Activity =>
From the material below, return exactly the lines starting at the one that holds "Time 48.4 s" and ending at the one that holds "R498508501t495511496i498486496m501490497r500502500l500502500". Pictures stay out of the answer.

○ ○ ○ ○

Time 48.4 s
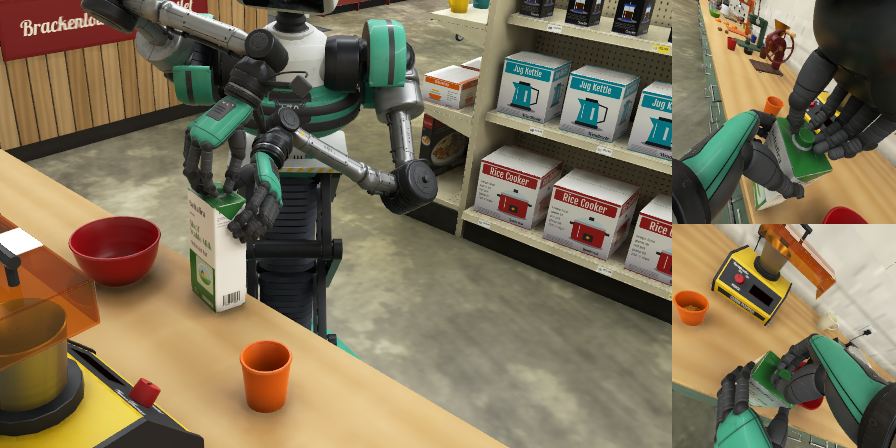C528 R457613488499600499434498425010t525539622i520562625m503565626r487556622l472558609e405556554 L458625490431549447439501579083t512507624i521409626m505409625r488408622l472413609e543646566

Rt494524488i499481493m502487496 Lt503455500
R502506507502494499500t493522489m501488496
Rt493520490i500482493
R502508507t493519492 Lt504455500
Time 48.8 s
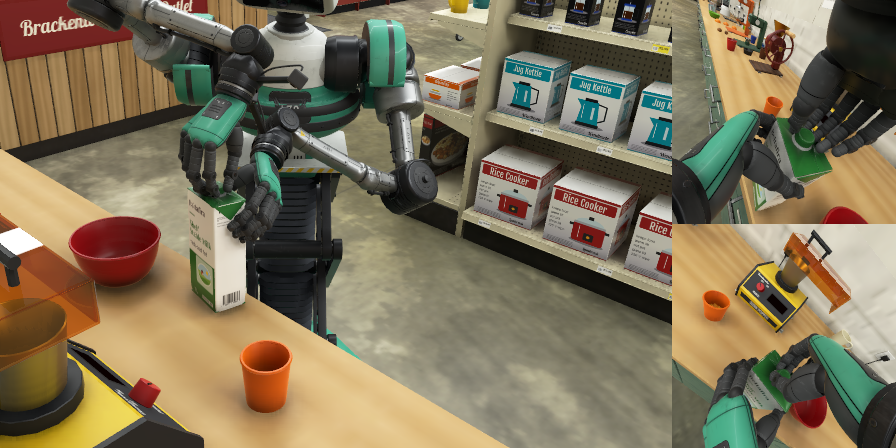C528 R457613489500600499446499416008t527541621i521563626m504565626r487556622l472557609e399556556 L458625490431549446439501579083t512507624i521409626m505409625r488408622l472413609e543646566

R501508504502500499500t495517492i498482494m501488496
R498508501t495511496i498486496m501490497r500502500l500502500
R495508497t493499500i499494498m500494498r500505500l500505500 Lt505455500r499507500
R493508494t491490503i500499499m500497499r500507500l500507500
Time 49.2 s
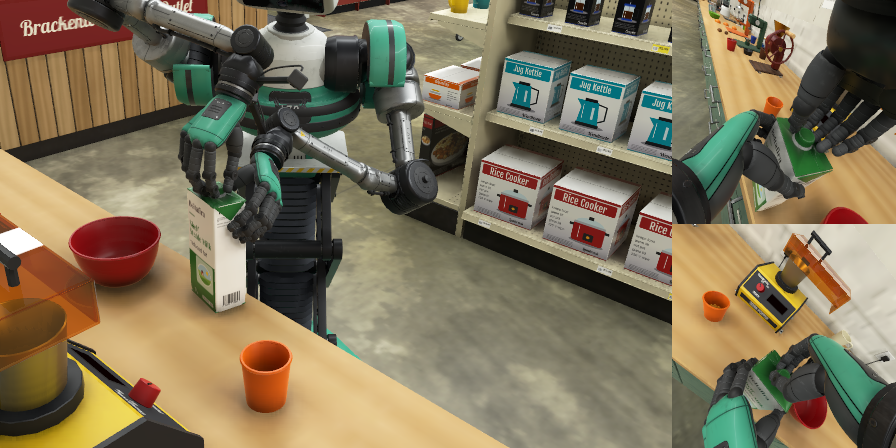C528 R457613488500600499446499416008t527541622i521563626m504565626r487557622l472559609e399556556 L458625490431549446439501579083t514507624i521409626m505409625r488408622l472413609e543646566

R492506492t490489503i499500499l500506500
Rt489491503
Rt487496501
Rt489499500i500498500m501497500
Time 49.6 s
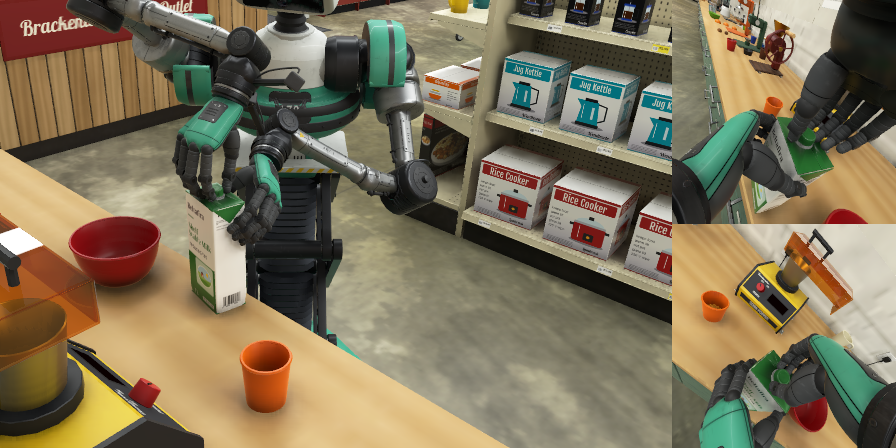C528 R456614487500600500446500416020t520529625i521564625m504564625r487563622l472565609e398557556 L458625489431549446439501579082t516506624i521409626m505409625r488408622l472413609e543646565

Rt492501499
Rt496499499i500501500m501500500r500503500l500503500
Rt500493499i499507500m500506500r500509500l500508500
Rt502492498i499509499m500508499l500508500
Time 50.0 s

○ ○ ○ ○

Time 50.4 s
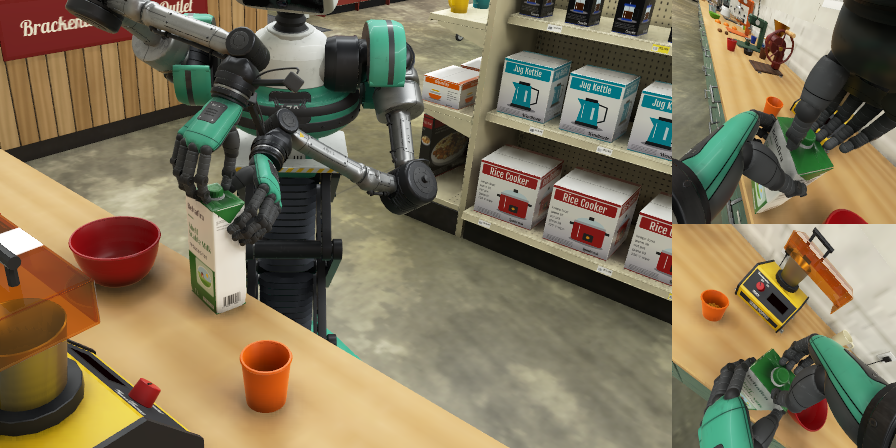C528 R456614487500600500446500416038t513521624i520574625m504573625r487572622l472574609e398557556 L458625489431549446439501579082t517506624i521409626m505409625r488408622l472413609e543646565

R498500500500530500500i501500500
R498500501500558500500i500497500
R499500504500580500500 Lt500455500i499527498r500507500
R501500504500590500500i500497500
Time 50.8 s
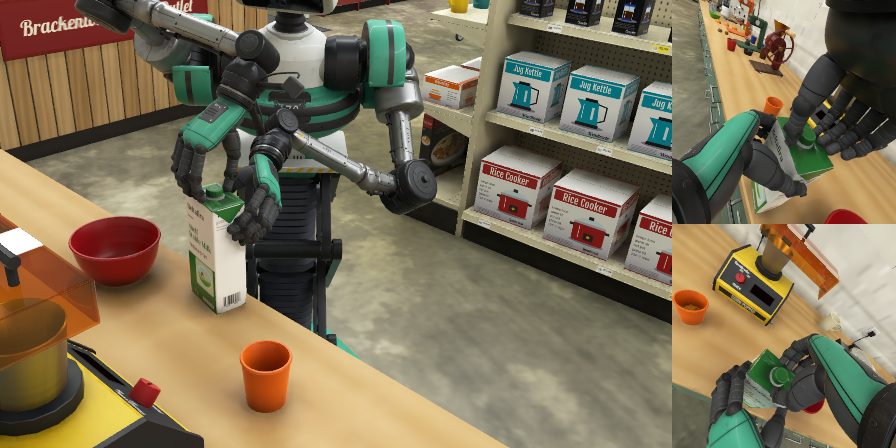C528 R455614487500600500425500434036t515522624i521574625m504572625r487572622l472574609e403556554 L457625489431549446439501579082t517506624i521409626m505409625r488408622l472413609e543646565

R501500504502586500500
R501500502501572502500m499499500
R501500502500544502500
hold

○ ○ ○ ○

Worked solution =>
Time 48.4 s
C528 R457613488499600499434498425010t525539622i520562625m503565626r487556622l472558609e405556554 L458625490431549447439501579083t512507624i521409626m505409625r488408622l472413609e543646566

Rt494524488i499481493m502487496 Lt503455500
R502506507502494499500t493522489m501488496
Rt493520490i500482493
R502508507t493519492 Lt504455500
Time 48.8 s
C528 R457613489500600499446499416008t527541621i521563626m504565626r487556622l472557609e399556556 L458625490431549446439501579083t512507624i521409626m505409625r488408622l472413609e543646566

R501508504502500499500t495517492i498482494m501488496
R498508501t495511496i498486496m501490497r500502500l500502500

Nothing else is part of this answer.